1998年和朱文等发起题为“断裂”的文学行为。

2000—2004年参与文学期刊《芙蓉》的编辑。

韩东自述

小说不为西方独有,然而当代汉语小说的确是以翻译作品为模本的,小说的立意、构造及叙述方式皆来自于西方,只不过内容为中国的人事。对写作者而言,首先考虑的自然是小说的作法,而这作法多半出于因循,所处时代的风尚和标准是前提性的。当代中国小说的整体面貌可以说是不假思索的结果。明清小说可谓完全中国式的,但那是古代中国,与今天的中国不是一个概念。明清小说的荣光犹在,只是不再引起反射罢了。这以后,新旧交替,还不完全是一个时间变化的问题,同时伴随着地理上的文化“入侵”,新小说终于诞生了。1949年以后,万法归一,由于政治和意识形态方面的原因,不免闭门造车。一度,中国小说又呈现出某种独立的态势,但这独立如同闭关锁国一样,乃是十分脆弱的。改革开放始,小说写作又获得了生机,向西方致敬成为不可阻挡的历史潮流。时至今日,小说的活力却在网络。是否可以将汉语小说笼统地归结为与全局变化相呼应的五个阶段:话本小说、新小说、革命小说、先锋小说和网络小说?目前最主要的自然是先锋小说和网络小说之角逐。先锋小说已不再先锋,而网络小说尚未登堂入室,成为当代汉语小说的正宗。

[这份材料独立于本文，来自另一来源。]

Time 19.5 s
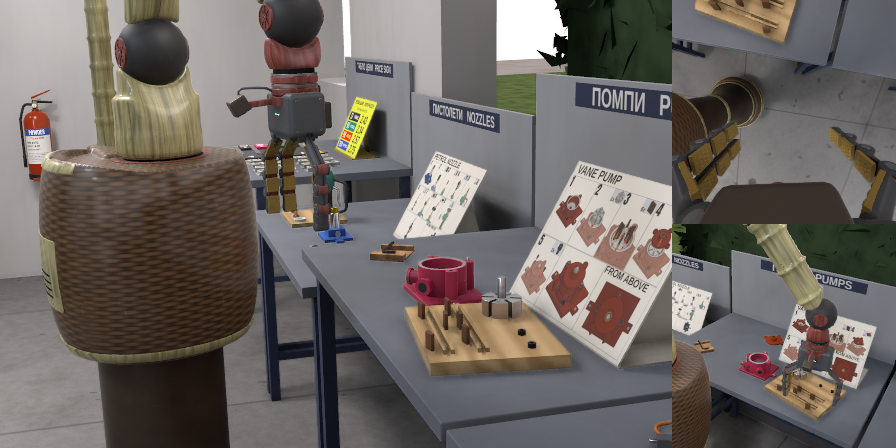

当然,有雄心的小说写作者并不关心这些。他们关心的是缔造一种小说的方式,既非常中国,同时又能适应时代的变迁。中国小说一路走来,受其国势和意识形态的影响过大,不免受制于此。颠沛流离中小说的作法和评判标准一再变换。不要诟病于网络小说乃是追逐时尚的产物,其实,综观中国小说,皆对外界的变动趋之若鹜。缺少恒定性,缺少内在的自由,缺少自身演变的动力和目标。断裂不是一个口号,而是实际存在和发生的事。当代中国人在创造力上表现出的萎靡和无能,不仅涉及哲学、艺术等领域,同样也涉及小说有效方式的缔造。这不是一个理论能解决的问题,将“中国”和“西方”进行为其所用的嫁接属于异想天开,“全盘西化”或“回归传统”就更是一种绝望的表达。所面临的各种复杂而含混的因素皆不可回避,只因为它是创造的现实,是无条件地展现在我们面前的。但又不可以此作为借口,被动于所处的现实。我认为,人的问题在此极为重要,除非这块绵延至今的土地再无可能产生那样的人才,在其间生存、生长,独力地支撑起一角天空。就像曾经有过的先贤那样,生长于斯而落拓不羁,以适应性的创造为己任。

我在一篇访谈里曾经谈到,中国文学其实就是几个人的事。有了那么几个人,什么都有了。没有那么几个人,一切争论、呼吁、焦虑、筹划和展望都是枉然。目前的小说界众说纷纭、话题不断,但真正值得阅读和深思的作品真是少之又少。我们的文坛,有头面人物,有权威,有名流,有既存体制,有名利的盛宴,有庞大的教学研究机构、出版推广机构、奖励和检查机构,可谓一应俱全,但又有何用?套用一位诗人的话说:“连我都不在,他们忙活些什么?”这里的“我”当然不是韩东,我还没有高估自己到这个地步。但那坚忍不拔、全神贯注、心比天高且诚实静穆的写作者的确是希望所系。我的小说写作只不过是对他或者他们到来的一种呼唤,用作品而不是用空谈,所谓“抛砖引玉”。

韩东(2)

对话韩东

我反对的是写作的霸权

李勇 韩东

李勇(以下简称李):您是什么时候开始写小说的?转向小说是自然而然还是由别的因素触发?当时一开始写得顺利吗?当下由写诗转写小说似乎比较普遍,但是引起较大反响的并不是特别多,您对此有什么看法?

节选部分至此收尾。